Molecular cloning of the mouse ouabain-resistance gene

R. Levenson, V. Racaniello, L. Albritton, D. Housman

Research output: Contribution to journalArticle

22 Scopus citations

Abstract

DNA prepared from ouabain-resistant mouse cells was able to transform ouabain-sensitive CV-1 cells to ouabain resistance after DNA-mediated gene transfer. The murine DNA fragment responsible for ouabain resistance was detected on the background of CV-1 DNA by virtue of a repetitive DNA sequence element that reacts positively with a mouse repeat DNA clone. CV-1 DNA is nonreactive with this probe. Southern analysis of several independently derived ouabain-resistant transformants indicates that the mouse oua(R) gene is located on a 6.5-kilobase EcoRI restriction fragment.

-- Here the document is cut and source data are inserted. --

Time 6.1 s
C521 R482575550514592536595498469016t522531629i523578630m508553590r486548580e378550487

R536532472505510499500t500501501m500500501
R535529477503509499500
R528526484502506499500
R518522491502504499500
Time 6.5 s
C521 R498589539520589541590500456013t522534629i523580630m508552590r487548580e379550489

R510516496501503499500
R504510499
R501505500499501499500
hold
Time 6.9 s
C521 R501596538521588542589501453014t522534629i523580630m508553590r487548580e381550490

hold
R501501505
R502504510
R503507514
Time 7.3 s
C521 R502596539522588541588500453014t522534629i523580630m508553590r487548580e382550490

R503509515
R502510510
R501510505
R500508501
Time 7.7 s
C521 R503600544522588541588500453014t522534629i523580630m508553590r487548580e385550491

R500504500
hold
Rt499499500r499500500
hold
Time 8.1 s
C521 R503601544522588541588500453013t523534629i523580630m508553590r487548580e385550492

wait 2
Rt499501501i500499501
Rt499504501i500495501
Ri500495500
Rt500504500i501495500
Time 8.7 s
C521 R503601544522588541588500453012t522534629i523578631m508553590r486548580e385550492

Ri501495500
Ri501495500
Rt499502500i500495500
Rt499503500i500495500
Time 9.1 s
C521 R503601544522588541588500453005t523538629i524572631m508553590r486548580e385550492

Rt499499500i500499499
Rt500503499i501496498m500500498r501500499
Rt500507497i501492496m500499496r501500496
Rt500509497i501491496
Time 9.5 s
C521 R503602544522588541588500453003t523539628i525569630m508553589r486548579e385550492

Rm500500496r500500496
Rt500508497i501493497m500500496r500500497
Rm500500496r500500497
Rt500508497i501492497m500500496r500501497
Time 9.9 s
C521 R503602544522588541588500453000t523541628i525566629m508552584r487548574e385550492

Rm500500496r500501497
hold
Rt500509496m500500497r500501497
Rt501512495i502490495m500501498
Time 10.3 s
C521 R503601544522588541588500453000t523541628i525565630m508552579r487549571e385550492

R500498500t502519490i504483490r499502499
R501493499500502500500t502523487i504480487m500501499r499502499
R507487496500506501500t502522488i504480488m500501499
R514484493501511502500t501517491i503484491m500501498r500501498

The 6.5-kilobase DNA fragment was initially isolated from a λ phage library made from a ouabain-resistant secondary transformant and subsequently was subcloned in the plasmid vector pAT153. This plasmid was able to transform wild-type CV-1 cells to ouabain resistance at a frequency of about 10 cells per ng of DNA.

Original languageEnglish (US)
Pages (from-to)1489-1493
Number of pages5
JournalISOTOPENPRAXIS
Volume20
Issue number1
StatePublished - 1984

All Science Journal Classification (ASJC) codes

  • Medicine(all)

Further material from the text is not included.